Active Learning with Autogluon

Last Updated on July 17, 2023 by Editorial Team

Author(s): Ulyana Tkachenko

Originally published on Towards AI.

Train accurate models with minimal data labeling via Active Learning and AutoML

Training supervised machine learning models with large amounts of data can be expensive, time-consuming, and oftentimes unnecessary effort. Comparable results can be achieved with smaller sets of data, if you thoughtfully decide which datapoints to label. One popular class of techniques to decide what data to label in order to train the best model is called active learning.
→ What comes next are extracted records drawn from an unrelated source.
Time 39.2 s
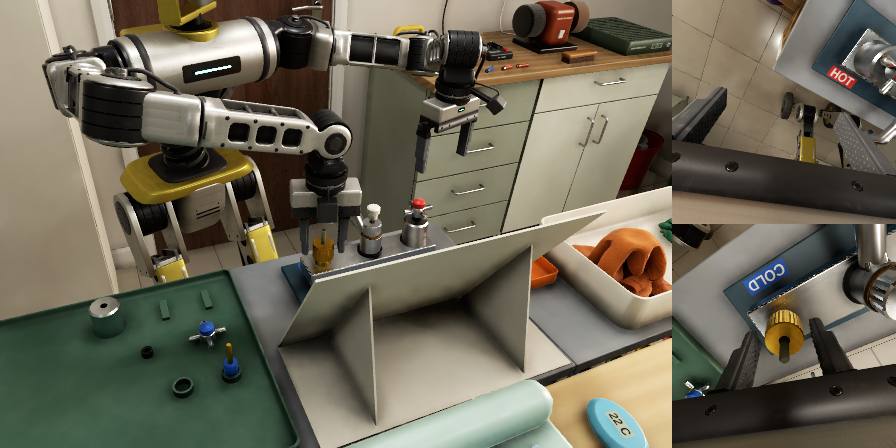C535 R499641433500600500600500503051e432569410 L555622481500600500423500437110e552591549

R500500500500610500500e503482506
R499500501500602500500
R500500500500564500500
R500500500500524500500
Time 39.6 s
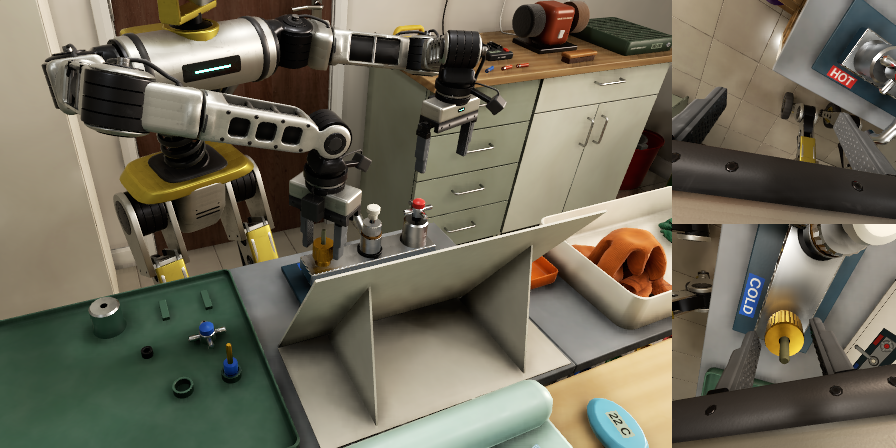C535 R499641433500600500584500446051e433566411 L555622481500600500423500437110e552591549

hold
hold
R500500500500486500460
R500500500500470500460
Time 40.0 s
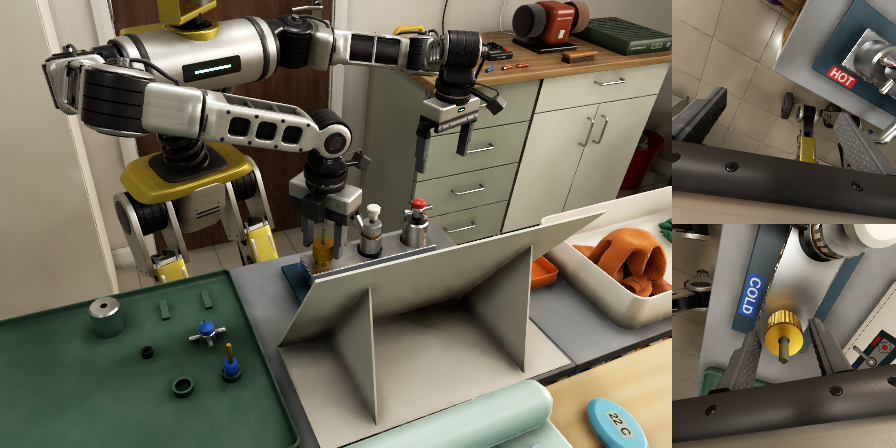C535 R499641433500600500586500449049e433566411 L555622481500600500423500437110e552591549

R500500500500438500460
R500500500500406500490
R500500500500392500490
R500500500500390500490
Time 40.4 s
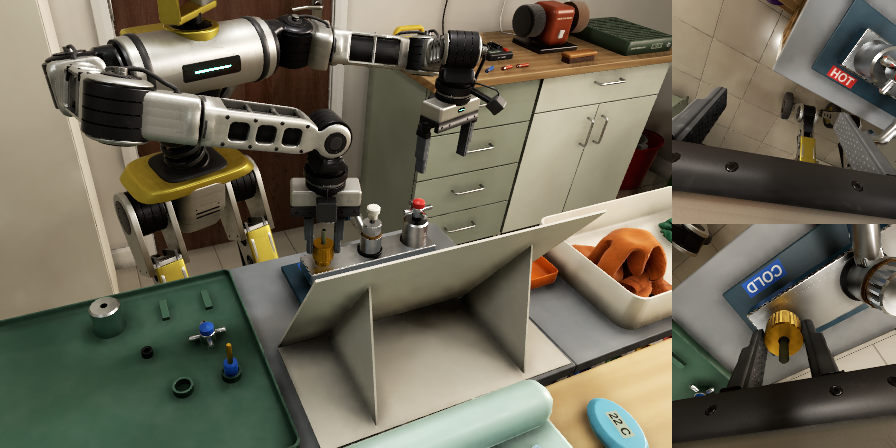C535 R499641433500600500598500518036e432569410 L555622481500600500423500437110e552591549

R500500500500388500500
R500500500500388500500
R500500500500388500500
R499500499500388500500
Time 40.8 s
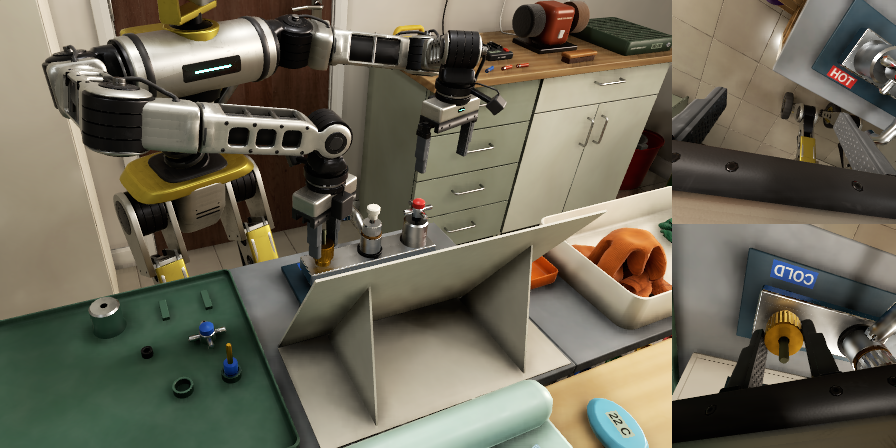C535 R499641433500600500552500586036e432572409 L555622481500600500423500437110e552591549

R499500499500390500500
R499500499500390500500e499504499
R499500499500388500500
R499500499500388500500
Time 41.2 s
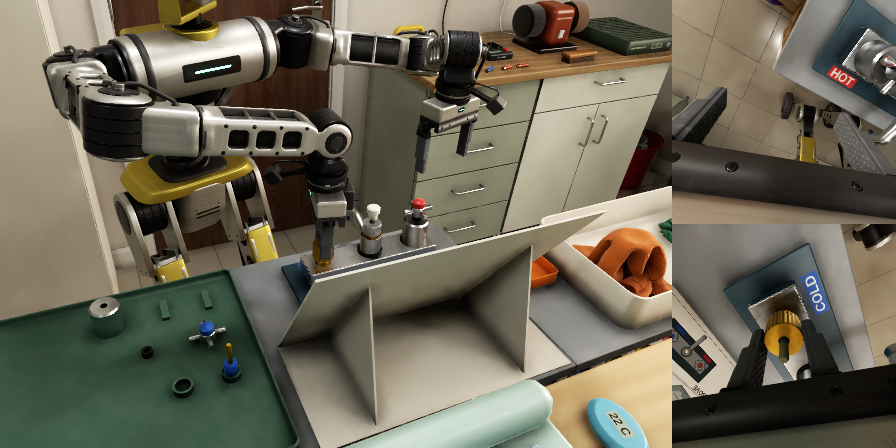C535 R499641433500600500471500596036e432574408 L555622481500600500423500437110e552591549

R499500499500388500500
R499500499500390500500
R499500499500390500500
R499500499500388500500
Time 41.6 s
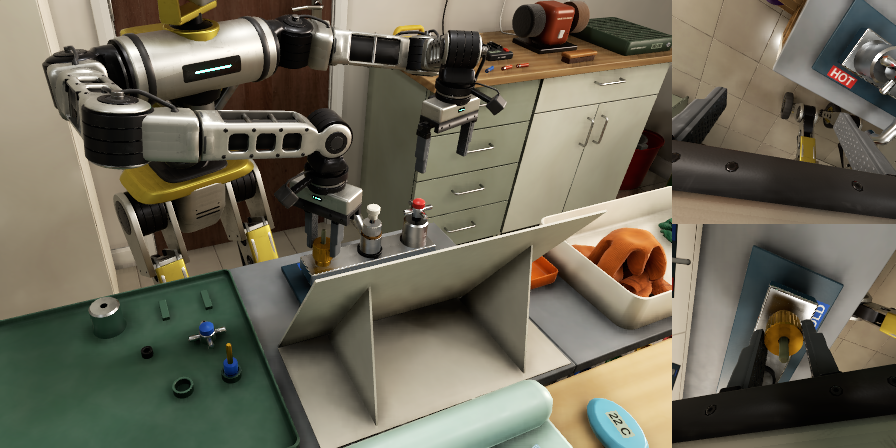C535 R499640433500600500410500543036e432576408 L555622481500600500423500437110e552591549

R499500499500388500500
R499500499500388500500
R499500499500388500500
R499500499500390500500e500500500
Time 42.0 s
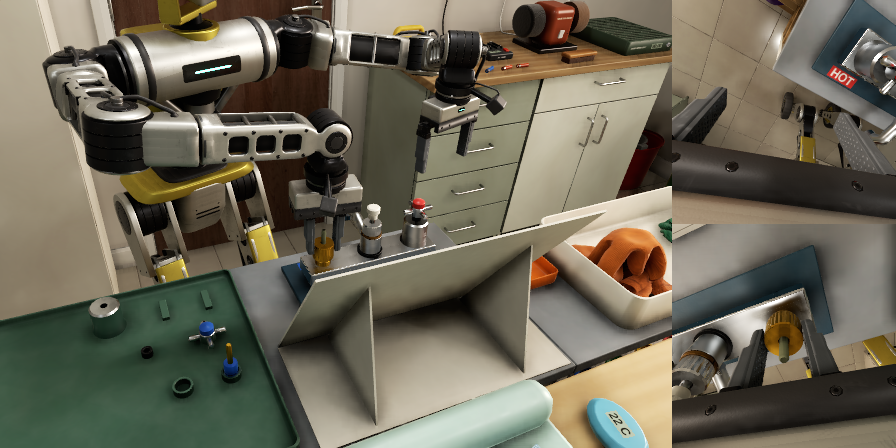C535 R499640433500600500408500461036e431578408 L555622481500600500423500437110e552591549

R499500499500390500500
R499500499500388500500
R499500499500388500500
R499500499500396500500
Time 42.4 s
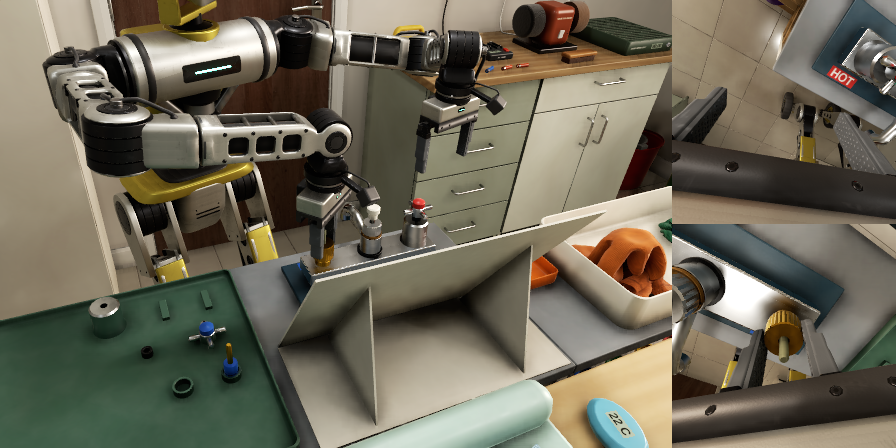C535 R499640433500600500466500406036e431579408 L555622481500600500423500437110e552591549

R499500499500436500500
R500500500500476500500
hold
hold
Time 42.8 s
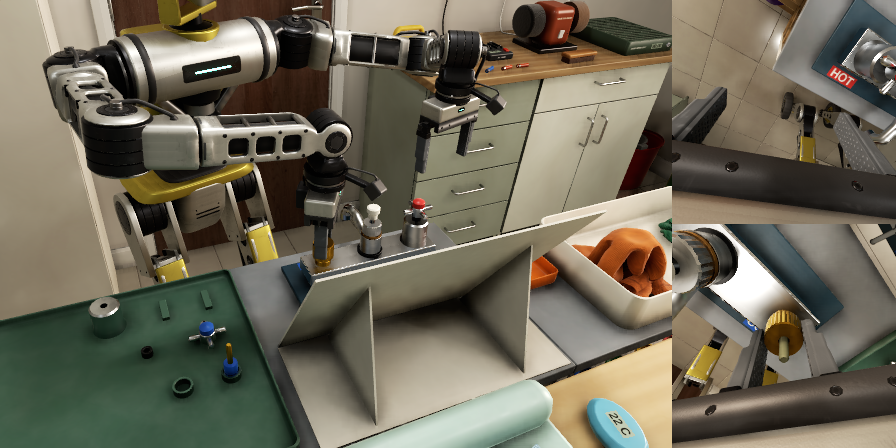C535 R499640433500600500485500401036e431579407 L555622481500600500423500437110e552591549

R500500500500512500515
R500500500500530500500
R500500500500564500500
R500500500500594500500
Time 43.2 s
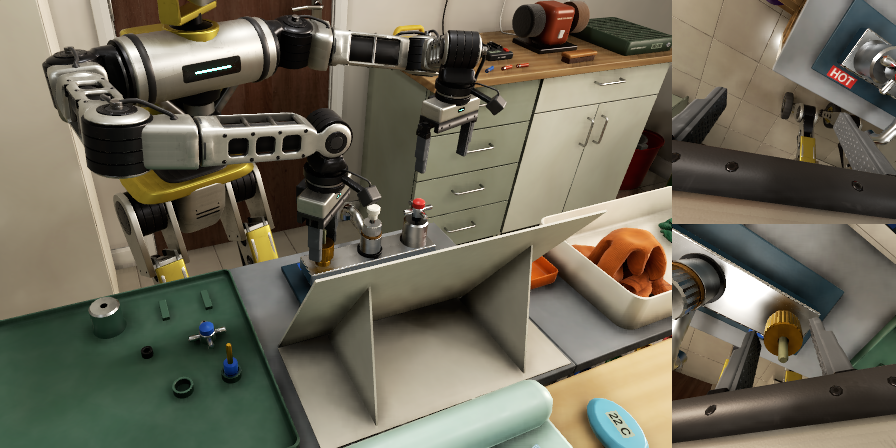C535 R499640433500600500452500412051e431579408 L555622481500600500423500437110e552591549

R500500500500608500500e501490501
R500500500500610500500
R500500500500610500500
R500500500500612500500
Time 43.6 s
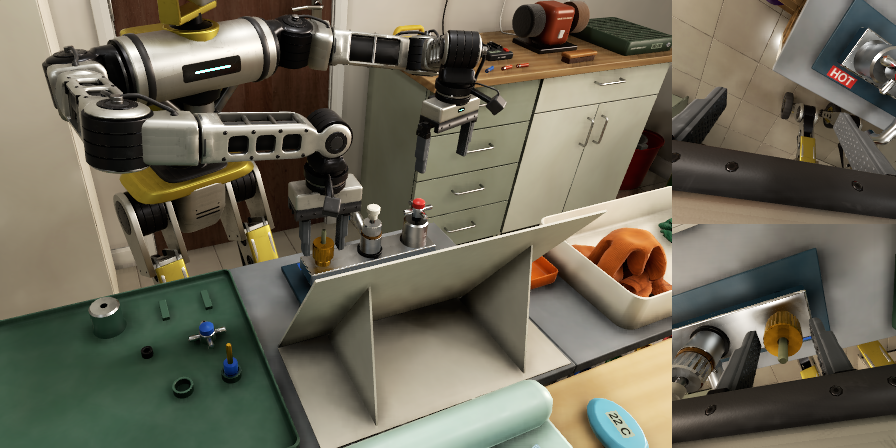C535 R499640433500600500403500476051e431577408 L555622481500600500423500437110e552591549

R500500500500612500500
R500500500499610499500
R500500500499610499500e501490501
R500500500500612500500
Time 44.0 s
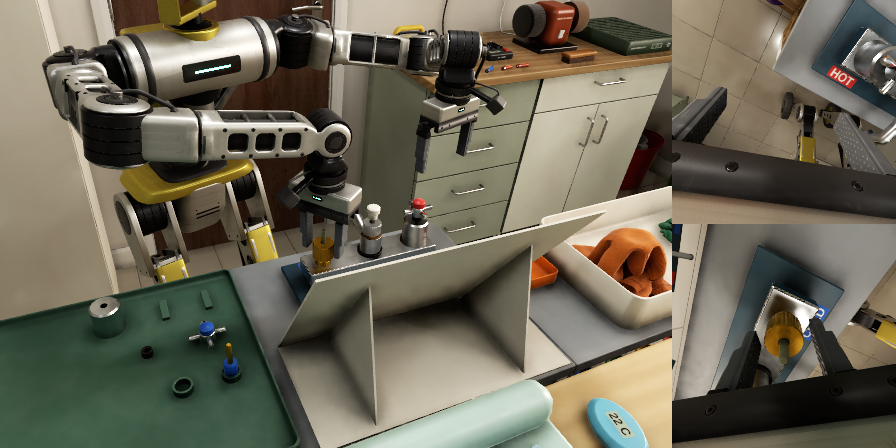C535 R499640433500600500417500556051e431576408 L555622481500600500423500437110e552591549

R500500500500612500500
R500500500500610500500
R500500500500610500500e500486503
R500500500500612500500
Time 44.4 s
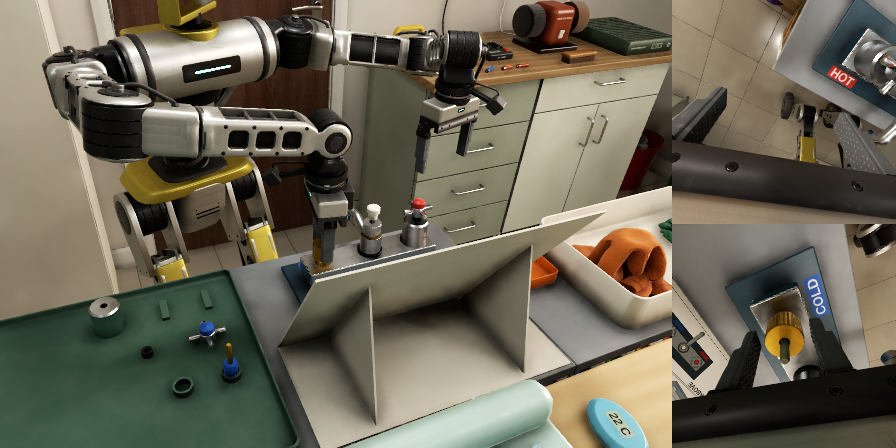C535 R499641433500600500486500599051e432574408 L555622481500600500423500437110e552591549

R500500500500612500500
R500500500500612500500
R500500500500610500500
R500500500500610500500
Active learning utilizes an already trained model to help you decide which batch of additional data will be best to collect labels for under a fixed labeling budget. To obtain a good model with limited data labeling, we train an initial model on a small initial labeled training dataset, and then iterate the following steps: active learning to decide which data is most informative to label next (based on our current model), collect labels for this data and add them to our training dataset, re-train our model on all the data labeled thus far.

By selecting the most informative samples for labeling over multiple rounds, active learning can improve the model’s accuracy and reduce the overall labeling cost to train a model that achieves a particular accuracy.

In this article, I’ll demonstrate how to implement active learning with any image classification dataset using open-source Python tools: an AutoML package from Amazon called AutoGluon, and a recently published active learning algorithm called ActiveLab. If you want to jump straight to the implementation, check out my code here.

How does Active Learning work?

In Active Learning, a model is trained on a small, initial subset of labeled data. The trained model is then given all the unlabeled data points from which it actively selects which additional data points should be added to the labeled group. The model is then retrained on these additional labels and the process repeats until a large enough group is created. The size of the final training dataset is usually a lot smaller than if these same additional labels were selected randomly.

Active learning single iteration process. Original image adapted from ActiveLab.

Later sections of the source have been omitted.